The controversy surrounding the appointment of Matthew Whitaker as acting Attorney General of the United States has ratcheted up a notch.
Barry Michaels, the Nevada man who has a Petition for a Writ of Certiorari pending in a challenge of a federal gun law, is named as the petitioner in Friday a motion to substitute Deputy Attorney General Rod Rosenstein to serve as acting Attorney General instead of Whitaker. A Petition for Writ of Certiorari is a “document which a losing party files with the Supreme Court asking the Supreme Court to review the decision of a lower court.”
Attorneys Michael E. Zapin, Thomas C. Goldstein and a slew of other attorneys at Goldstein & Russell, P.C. were named as counsel in the latest challenge to Whitaker’s appointment.
They maintain that Deputy AG Rosenstein should have been the one to replace Jeff Sessions as acting Attorney General, not Sessions’ former chief of staff Matthew Whitaker. They claim Rosenstein should have automatically replaced Sessions because Rosenstein was confirmed by the Senate. As a result of Whitaker being appointed without confirmation by the Senate, they also claim that Article II of the Constitution was violated.
“Petitioner respectfully moves this Court to substitute Rod J. Rosenstein in his official capacity as Acting Attorney General for Jefferson B. Sessions III, who resigned on November 7, 2018. The President that day purported to designate Matthew G. Whitaker as Acting Attorney General,” the petition begins. “[Petitioner] submits that, in fact, Mr. Rosenstein — as the Senate-confirmed Deputy Attorney General — automatically succeeded to the role of Acting Attorney General under 28 U.S.C. § 508(a). Further, the appointment of Mr. Whitaker violated Article II of the Constitution.”
In other words, they say the Appointments Clause of the Constitution was violated.
“Controversies are rare. This is the extraordinary case in which the identity of the successor is both contested and has important implications for the administration of justice nationally. This Motion seeks to resolve the dispute,” the lawyers continue. “There is a significant national interest in avoiding the prospect that every district and immigration judge in the nation could, in relatively short order, be presented with the controversy over which person to substitute as Acting Attorney General.”
Legal experts appear to be split over whether the Supreme Court will even consider taking up this issue.
The Whitaker fake AG issue has reached the U.S. Supreme Court in this petition.
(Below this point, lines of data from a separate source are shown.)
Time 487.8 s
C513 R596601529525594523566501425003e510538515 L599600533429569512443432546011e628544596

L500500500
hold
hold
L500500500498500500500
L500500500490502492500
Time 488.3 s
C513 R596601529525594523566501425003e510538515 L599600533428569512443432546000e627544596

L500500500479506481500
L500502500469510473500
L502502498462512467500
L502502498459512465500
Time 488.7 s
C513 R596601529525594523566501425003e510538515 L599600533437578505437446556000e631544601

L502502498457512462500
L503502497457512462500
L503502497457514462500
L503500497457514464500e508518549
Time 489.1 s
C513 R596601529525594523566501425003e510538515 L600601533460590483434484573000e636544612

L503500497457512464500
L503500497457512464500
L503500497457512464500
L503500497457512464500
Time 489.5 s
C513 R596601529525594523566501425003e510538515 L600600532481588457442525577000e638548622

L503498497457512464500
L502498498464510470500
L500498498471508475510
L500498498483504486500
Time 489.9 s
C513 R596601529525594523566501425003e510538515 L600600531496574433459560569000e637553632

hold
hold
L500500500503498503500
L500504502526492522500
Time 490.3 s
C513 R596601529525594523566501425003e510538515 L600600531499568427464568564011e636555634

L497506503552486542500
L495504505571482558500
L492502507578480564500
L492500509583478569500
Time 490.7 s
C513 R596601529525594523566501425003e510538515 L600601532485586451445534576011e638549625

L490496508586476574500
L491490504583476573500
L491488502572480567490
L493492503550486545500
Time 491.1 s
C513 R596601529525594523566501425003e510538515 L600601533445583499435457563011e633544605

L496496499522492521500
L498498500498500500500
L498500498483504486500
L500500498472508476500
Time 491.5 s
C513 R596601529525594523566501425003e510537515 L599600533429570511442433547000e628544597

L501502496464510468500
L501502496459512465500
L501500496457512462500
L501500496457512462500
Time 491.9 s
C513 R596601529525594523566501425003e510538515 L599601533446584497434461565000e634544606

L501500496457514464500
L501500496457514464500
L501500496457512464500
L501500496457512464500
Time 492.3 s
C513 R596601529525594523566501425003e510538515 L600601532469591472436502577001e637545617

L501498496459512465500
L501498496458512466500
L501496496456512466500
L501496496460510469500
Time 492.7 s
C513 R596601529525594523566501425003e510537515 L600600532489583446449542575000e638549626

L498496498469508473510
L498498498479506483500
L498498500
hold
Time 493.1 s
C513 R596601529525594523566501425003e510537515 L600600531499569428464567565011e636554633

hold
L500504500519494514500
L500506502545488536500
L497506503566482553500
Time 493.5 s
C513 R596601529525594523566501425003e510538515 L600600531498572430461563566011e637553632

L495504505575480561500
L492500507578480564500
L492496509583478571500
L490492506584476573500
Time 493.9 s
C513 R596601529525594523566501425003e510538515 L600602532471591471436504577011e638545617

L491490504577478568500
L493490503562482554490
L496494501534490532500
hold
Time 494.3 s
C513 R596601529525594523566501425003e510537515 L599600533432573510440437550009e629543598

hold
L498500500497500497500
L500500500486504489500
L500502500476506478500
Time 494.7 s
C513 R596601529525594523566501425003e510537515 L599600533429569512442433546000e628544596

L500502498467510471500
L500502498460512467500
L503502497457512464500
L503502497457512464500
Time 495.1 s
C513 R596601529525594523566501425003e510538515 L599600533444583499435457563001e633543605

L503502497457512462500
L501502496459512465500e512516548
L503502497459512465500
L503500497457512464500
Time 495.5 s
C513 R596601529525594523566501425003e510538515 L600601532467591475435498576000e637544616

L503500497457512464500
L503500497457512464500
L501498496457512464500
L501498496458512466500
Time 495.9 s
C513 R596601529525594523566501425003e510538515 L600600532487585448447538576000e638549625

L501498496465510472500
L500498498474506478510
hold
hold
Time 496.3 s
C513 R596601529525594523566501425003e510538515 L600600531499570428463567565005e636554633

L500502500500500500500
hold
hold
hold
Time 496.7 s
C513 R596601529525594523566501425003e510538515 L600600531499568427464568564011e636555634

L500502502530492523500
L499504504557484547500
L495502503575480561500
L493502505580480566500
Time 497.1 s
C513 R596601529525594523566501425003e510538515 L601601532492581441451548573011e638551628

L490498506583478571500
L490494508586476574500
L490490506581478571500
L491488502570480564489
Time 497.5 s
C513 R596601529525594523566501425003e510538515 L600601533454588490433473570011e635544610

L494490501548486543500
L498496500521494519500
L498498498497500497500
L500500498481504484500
Any reasonable President would have never put the Supreme Court and the whole judiciary in this position. https://t.co/ik1ABysO5D
— Neal Katyal (@neal_katyal) November 16, 2018
I’d be surprised if SCOTUS was interested in this motion at this point. But who the heck knows. https://t.co/TwNNv37PX4
— Andy Grewal (@AndyGrewal) November 16, 2018
This particular case seems like an odd vehicle to raise this particular issue, which the motion itself acknowledges. The Supreme Court doesn't have to consider this issue now and likely will not do so. https://t.co/ize46SIXCX
— Renato Mariotti (@renato_mariotti) November 16, 2018
You can read the full petition below.
The Department of Justice’s Office of Legal Counsel (OLC), on the other hand, released an opinion on Wednesday. It said that Whitaker’s appointment “accords with the plain terms of the Vacancies Reform Act of 1998” and is “consistent with the Appointments Clause of the Constitution.”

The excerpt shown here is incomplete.